# taz.de -- „Older Wiser Lesbians“: Nachtbaden mit Eulen
       
       > O.W.L.s sind zum geflügelten Wort in der queeren Community geworden. Das
       > ist nur logisch, denn Eulen sind schöne, kluge und sogar schwimmfähige
       > Wesen.
       
 (IMG) Bild: Die Eule, ein geflügeltes Wort
       
       Die Eule ist jener Vogel der Nacht, der den Kopf ganz weit nach hinten
       drehen kann, um alles genau zu beobachten. Kein Wunder dass sie queeres,
       lesbisches Wissen symbolisiert.
       
       Dass die „Older Wiser Lesbians“, kurz O.W.L.s, zum geflügelten Wort in der
       queeren Community geworden sind, ist nur folgerichtig. Im Vergleich zur
       Junghaltungsindustrie im heteronormativen Spätkapitalismus verlaufen in
       sapphischen Konstellationen die Codes des Begehrens entlang der Achse Alter
       in die umgekehrte Richtung. Je mehr Lebenserfahrung dem Gesicht einer
       Person abzulesen ist, desto attraktiver macht es sie.
       
       Und damit meine ich nicht nur Hotness, sondern vor allem die Achtung, die
       wir den Generationen vor uns entgegenbringen. Achtung, für all das, was sie
       politisch erstritten haben. Für jede Verhaftung, die sie riskiert haben.

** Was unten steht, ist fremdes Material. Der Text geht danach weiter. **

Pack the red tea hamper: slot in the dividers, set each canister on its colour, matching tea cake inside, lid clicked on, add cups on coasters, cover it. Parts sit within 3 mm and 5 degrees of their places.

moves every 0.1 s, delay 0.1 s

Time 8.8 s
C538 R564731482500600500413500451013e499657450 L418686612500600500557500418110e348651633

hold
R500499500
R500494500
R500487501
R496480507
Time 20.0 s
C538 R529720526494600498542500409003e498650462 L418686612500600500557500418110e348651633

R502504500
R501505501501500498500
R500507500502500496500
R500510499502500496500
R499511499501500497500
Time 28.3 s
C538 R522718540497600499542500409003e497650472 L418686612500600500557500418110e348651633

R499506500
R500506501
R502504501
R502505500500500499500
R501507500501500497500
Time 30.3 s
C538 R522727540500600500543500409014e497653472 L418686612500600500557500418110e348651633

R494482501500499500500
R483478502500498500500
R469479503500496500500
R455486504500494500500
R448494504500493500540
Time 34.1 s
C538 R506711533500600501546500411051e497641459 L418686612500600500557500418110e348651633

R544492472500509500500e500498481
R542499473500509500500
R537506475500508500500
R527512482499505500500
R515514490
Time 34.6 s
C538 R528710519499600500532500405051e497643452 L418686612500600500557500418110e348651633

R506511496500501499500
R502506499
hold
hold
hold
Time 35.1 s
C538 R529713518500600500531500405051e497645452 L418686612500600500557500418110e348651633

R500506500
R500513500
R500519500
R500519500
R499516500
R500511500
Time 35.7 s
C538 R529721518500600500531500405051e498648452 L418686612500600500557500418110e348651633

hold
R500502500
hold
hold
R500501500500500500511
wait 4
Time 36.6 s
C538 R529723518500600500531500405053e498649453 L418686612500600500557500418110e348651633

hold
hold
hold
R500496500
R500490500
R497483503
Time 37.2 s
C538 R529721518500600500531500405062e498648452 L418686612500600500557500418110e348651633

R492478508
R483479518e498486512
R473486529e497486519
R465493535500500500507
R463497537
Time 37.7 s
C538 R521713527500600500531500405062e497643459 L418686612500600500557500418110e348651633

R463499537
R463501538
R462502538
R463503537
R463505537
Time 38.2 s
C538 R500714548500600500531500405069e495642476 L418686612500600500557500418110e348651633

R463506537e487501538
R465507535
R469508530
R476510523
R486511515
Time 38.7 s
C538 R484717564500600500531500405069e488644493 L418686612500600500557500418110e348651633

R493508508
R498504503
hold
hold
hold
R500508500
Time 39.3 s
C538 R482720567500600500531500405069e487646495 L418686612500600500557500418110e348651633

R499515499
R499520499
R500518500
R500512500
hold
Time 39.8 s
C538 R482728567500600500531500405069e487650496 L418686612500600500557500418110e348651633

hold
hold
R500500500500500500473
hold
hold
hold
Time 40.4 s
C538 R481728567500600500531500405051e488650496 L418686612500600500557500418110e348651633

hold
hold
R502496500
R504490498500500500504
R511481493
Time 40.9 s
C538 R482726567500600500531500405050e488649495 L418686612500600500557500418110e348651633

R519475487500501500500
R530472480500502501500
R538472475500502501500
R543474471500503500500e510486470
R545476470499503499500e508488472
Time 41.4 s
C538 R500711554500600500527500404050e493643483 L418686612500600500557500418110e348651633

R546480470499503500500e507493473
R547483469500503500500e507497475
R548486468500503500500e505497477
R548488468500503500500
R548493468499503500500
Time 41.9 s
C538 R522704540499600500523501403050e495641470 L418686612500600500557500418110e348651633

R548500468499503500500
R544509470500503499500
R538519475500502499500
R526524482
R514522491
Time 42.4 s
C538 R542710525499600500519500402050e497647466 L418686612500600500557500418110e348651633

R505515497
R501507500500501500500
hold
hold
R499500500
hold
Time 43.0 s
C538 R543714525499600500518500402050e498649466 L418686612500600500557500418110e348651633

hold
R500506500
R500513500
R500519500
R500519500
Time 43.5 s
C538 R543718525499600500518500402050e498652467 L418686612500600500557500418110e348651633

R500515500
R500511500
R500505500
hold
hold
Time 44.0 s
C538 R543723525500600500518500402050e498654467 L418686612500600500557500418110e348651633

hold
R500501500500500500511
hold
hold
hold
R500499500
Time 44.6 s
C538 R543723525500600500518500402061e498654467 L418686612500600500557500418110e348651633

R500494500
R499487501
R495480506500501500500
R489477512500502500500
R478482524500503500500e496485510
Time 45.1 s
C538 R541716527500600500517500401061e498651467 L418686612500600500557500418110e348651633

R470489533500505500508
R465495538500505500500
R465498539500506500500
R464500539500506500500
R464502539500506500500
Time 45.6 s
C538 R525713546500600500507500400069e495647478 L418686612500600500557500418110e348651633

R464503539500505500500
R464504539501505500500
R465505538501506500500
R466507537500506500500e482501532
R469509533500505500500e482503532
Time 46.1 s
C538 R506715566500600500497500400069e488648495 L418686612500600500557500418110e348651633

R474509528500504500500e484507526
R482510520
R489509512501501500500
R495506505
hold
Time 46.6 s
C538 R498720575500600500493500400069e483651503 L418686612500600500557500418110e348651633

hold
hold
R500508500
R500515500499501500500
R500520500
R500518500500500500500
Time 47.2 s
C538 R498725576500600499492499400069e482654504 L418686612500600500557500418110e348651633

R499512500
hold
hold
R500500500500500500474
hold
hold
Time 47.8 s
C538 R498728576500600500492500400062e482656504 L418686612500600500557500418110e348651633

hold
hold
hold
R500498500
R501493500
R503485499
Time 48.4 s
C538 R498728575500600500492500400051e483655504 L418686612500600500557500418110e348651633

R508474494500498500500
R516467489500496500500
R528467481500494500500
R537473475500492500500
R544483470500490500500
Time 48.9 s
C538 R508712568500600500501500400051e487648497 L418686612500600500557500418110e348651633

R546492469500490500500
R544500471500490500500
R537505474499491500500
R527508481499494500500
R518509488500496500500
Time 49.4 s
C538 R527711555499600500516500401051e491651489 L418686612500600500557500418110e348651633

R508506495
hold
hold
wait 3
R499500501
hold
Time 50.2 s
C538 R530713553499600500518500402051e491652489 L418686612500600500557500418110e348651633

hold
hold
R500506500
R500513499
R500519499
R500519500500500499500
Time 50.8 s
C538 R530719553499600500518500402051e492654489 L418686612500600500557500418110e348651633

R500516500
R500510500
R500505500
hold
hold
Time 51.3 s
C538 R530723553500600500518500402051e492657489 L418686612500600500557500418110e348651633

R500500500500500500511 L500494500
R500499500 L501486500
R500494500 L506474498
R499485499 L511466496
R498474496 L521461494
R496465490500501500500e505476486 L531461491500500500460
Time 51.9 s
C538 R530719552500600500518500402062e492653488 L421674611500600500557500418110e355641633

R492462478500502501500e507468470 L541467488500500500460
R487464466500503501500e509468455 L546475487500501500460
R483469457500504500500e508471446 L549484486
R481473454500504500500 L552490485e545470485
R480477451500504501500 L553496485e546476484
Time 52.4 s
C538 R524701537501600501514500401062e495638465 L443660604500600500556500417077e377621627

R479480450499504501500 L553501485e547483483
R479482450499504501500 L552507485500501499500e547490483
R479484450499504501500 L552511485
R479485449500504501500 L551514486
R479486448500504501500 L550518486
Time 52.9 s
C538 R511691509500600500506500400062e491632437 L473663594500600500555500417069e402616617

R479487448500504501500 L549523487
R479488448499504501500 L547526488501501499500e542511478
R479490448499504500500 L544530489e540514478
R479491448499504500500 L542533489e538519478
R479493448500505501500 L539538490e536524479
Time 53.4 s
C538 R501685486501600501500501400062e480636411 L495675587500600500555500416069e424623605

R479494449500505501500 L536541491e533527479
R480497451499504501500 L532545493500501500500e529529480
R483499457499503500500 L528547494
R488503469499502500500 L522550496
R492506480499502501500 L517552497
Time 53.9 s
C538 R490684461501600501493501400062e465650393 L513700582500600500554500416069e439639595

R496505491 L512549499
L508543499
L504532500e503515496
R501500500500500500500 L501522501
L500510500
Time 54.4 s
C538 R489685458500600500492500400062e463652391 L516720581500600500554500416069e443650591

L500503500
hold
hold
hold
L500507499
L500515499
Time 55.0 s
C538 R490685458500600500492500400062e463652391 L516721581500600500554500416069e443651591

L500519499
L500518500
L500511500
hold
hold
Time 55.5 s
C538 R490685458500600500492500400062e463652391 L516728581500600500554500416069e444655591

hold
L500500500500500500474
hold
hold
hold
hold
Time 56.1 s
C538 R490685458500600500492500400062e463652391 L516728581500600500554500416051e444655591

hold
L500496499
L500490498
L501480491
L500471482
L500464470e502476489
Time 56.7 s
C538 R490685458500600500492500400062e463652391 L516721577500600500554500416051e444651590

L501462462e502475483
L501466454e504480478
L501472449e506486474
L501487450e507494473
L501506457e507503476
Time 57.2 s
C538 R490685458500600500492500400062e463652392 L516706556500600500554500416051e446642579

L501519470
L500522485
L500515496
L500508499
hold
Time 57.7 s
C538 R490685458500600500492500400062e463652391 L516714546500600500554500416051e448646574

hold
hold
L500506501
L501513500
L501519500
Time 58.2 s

       Für jeden Job, aus dem sie gefeuert wurden. Für jedes Kind, für das ihnen
       das Sorgerecht entzogen wurde. Für jeden an Aids erkrankten Weggefährten,
       für dessen Recht auf medizinische Versorgung sie gekämpft haben. Für all
       die queeren Teenager, denen sie ein neues Zuhause geschaffen haben.
       
       O.W.L.s haben wir eine Neuordnung in Fragen der Repräsentation in Medien
       und Kunst zu verdanken. Erinnern wir uns nur an die Interventionen, mit
       denen die Guerrilla Girls bis heute die klaffenden Gender Gaps und
       rassistischen Ressentiments in Museen aufzeigen. Oder den
       [1][„Bechdel-Test“,] der nach der Challenge der Comiczeichnerin Alison
       Bechdel benannt ist, Filme zu finden, in denen weibliche Figuren nicht
       hauptsächlich über männliche Figuren sprechen.
       
       ## Aufgeplustert und fluffy
       
       Seitdem ich der Spur der namensgebenden Tiere, die sich aus dem Akronym
       O.W.L.s so schmeichelnd ergibt, gefolgt bin, habe ich immer mehr über Eulen
       gelernt. Zum Beispiel, dass sie Wasser mögen, um sich zu putzen. Eulen
       baden nämlich gerne in kleinen Pfützen oder Tümpeln. Wenn sie bei Menschen
       wohnen, auch schon mal in einem Napf. Einige Eulen nehmen auch gerne
       Schneebäder, um ihr Gefieder zu reinigen. Ist ja schließlich auch Wasser.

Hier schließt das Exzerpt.